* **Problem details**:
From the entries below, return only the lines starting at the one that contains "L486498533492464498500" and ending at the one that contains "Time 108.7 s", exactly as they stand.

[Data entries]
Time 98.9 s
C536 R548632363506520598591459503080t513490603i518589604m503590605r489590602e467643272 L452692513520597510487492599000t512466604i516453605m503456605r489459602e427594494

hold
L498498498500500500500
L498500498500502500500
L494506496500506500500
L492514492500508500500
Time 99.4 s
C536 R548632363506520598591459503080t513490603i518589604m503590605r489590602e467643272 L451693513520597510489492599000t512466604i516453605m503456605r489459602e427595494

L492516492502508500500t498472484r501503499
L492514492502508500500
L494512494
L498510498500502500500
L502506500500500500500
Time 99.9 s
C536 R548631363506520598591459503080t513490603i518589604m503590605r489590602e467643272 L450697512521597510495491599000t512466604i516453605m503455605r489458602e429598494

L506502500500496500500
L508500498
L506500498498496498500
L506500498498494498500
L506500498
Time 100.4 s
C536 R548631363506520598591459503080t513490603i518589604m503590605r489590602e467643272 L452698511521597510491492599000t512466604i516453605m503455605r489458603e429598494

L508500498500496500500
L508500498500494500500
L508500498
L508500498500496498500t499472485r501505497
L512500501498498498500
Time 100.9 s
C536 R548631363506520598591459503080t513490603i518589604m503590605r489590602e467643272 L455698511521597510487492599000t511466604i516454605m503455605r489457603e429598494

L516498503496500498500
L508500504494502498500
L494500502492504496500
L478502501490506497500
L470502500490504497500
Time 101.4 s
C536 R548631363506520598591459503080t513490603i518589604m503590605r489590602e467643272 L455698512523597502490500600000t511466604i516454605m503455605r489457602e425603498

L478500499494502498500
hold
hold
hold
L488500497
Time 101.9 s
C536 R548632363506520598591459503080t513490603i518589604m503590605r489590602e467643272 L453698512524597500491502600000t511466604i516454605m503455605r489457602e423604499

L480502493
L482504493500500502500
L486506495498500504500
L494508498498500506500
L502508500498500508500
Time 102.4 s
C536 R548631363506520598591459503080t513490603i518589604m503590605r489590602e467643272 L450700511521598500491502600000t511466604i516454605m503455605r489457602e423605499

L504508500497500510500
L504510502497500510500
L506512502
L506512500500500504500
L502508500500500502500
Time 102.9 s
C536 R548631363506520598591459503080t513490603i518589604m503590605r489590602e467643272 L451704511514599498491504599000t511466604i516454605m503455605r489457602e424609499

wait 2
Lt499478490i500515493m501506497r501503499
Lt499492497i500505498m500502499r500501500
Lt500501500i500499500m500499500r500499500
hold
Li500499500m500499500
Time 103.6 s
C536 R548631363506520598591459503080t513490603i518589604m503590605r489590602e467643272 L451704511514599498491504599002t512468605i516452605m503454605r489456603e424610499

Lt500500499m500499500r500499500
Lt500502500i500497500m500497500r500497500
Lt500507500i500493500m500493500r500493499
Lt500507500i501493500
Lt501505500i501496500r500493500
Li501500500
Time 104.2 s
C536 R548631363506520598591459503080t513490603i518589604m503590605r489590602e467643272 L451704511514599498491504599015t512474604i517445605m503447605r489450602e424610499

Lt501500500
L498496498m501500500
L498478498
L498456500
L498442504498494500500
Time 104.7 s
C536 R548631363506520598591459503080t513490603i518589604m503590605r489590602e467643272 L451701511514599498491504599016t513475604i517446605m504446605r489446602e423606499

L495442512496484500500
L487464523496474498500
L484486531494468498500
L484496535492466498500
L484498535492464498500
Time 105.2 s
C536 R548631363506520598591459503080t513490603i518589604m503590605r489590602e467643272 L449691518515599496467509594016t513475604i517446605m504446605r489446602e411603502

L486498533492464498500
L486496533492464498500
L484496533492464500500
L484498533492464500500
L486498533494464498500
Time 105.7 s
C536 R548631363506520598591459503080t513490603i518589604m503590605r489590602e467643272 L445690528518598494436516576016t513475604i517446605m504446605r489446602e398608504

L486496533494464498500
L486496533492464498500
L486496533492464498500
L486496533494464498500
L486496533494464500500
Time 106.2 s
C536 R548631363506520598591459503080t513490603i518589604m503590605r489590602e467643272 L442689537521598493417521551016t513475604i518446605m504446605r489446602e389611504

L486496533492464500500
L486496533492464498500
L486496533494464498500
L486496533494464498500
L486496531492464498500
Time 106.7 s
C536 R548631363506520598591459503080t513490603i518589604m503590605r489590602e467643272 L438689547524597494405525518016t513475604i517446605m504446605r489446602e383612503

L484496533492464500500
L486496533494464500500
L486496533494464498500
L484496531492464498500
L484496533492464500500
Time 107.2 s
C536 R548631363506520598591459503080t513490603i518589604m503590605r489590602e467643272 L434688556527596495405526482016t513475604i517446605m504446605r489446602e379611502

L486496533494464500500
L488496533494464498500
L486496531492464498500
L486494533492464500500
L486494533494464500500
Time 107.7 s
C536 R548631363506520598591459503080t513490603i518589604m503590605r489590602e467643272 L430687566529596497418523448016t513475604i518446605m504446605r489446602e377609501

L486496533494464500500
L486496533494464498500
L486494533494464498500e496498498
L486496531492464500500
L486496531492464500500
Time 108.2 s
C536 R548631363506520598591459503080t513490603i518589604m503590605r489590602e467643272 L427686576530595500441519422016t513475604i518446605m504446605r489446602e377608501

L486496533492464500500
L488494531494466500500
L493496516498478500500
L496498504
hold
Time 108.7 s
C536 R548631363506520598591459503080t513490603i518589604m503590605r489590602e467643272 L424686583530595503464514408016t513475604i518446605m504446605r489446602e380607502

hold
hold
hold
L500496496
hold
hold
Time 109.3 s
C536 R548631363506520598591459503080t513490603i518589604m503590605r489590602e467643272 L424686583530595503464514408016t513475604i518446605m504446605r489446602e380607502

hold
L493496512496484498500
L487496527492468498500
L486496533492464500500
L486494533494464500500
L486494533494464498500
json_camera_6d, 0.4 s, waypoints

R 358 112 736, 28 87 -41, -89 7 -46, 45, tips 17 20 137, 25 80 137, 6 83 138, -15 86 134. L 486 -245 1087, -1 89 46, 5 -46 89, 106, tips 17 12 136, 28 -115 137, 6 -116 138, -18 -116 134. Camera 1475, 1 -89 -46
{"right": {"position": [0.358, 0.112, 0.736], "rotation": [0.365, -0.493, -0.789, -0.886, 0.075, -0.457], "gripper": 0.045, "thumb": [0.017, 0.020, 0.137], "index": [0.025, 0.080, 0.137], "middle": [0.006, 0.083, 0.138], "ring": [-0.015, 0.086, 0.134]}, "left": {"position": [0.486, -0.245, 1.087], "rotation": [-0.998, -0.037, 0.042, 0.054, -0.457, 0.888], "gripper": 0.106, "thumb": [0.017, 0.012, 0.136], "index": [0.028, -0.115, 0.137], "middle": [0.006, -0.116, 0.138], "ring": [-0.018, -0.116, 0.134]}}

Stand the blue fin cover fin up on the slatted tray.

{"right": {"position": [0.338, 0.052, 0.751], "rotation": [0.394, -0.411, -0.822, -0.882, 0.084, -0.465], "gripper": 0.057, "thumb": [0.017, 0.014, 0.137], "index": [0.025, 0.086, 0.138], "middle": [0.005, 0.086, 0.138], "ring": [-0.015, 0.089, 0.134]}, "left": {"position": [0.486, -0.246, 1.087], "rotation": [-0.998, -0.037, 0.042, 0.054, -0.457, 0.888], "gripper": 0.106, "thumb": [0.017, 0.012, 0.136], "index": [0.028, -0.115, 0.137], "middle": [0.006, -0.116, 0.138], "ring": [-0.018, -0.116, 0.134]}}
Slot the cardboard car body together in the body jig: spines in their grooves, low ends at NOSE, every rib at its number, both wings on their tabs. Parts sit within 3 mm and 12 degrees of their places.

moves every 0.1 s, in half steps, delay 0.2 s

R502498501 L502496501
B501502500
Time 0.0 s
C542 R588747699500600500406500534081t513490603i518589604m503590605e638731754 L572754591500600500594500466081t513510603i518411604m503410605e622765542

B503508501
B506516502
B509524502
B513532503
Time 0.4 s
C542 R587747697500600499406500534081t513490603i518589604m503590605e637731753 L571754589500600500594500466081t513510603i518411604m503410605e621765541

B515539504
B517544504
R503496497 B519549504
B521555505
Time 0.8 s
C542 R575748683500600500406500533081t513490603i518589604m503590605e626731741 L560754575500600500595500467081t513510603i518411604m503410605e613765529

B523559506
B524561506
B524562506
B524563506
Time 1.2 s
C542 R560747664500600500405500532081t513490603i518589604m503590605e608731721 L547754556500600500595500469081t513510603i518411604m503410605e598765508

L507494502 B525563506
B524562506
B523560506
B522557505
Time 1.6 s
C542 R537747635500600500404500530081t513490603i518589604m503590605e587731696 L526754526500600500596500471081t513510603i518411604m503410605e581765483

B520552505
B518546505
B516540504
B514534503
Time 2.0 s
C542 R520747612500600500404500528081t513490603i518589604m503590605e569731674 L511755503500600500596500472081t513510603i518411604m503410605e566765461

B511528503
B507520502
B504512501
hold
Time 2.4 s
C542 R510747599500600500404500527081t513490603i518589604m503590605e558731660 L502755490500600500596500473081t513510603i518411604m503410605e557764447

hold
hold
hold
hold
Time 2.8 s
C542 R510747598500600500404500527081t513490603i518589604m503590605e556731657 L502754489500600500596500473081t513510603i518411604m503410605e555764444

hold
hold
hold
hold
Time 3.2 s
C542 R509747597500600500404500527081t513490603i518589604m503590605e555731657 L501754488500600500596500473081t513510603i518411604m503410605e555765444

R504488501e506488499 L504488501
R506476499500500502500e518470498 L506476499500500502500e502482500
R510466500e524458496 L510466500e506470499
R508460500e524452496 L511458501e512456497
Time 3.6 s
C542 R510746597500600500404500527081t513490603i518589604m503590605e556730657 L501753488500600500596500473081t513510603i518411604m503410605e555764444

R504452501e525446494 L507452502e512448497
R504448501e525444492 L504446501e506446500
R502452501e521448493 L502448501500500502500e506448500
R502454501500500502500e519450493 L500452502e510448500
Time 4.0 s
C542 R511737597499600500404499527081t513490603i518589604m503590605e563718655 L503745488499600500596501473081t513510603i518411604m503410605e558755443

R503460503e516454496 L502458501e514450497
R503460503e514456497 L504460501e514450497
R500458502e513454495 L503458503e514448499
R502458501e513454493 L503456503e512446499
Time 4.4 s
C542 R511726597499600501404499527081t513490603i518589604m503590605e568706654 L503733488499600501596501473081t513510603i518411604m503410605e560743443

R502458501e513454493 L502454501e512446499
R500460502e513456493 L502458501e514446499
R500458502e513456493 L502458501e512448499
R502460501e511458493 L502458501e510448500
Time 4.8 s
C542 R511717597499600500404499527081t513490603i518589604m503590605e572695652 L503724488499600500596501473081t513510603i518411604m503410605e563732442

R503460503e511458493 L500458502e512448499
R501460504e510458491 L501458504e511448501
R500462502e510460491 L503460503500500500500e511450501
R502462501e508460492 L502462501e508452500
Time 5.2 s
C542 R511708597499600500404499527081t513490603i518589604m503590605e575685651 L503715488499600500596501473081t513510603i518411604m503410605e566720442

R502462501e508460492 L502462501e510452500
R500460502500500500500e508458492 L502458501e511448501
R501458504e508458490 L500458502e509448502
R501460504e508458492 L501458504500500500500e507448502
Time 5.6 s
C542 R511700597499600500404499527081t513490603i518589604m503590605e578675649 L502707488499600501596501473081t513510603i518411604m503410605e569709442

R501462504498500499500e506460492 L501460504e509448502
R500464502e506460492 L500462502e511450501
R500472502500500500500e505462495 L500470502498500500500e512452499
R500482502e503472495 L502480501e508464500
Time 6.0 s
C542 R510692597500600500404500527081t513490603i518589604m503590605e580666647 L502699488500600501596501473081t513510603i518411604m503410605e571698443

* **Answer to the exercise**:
L486498533492464498500
L486496533492464498500
L484496533492464500500
L484498533492464500500
L486498533494464498500
Time 105.7 s
C536 R548631363506520598591459503080t513490603i518589604m503590605r489590602e467643272 L445690528518598494436516576016t513475604i517446605m504446605r489446602e398608504

L486496533494464498500
L486496533492464498500
L486496533492464498500
L486496533494464498500
L486496533494464500500
Time 106.2 s
C536 R548631363506520598591459503080t513490603i518589604m503590605r489590602e467643272 L442689537521598493417521551016t513475604i518446605m504446605r489446602e389611504

L486496533492464500500
L486496533492464498500
L486496533494464498500
L486496533494464498500
L486496531492464498500
Time 106.7 s
C536 R548631363506520598591459503080t513490603i518589604m503590605r489590602e467643272 L438689547524597494405525518016t513475604i517446605m504446605r489446602e383612503

L484496533492464500500
L486496533494464500500
L486496533494464498500
L484496531492464498500
L484496533492464500500
Time 107.2 s
C536 R548631363506520598591459503080t513490603i518589604m503590605r489590602e467643272 L434688556527596495405526482016t513475604i517446605m504446605r489446602e379611502

L486496533494464500500
L488496533494464498500
L486496531492464498500
L486494533492464500500
L486494533494464500500
Time 107.7 s
C536 R548631363506520598591459503080t513490603i518589604m503590605r489590602e467643272 L430687566529596497418523448016t513475604i518446605m504446605r489446602e377609501

L486496533494464500500
L486496533494464498500
L486494533494464498500e496498498
L486496531492464500500
L486496531492464500500
Time 108.2 s
C536 R548631363506520598591459503080t513490603i518589604m503590605r489590602e467643272 L427686576530595500441519422016t513475604i518446605m504446605r489446602e377608501

L486496533492464500500
L488494531494466500500
L493496516498478500500
L496498504
hold
Time 108.7 s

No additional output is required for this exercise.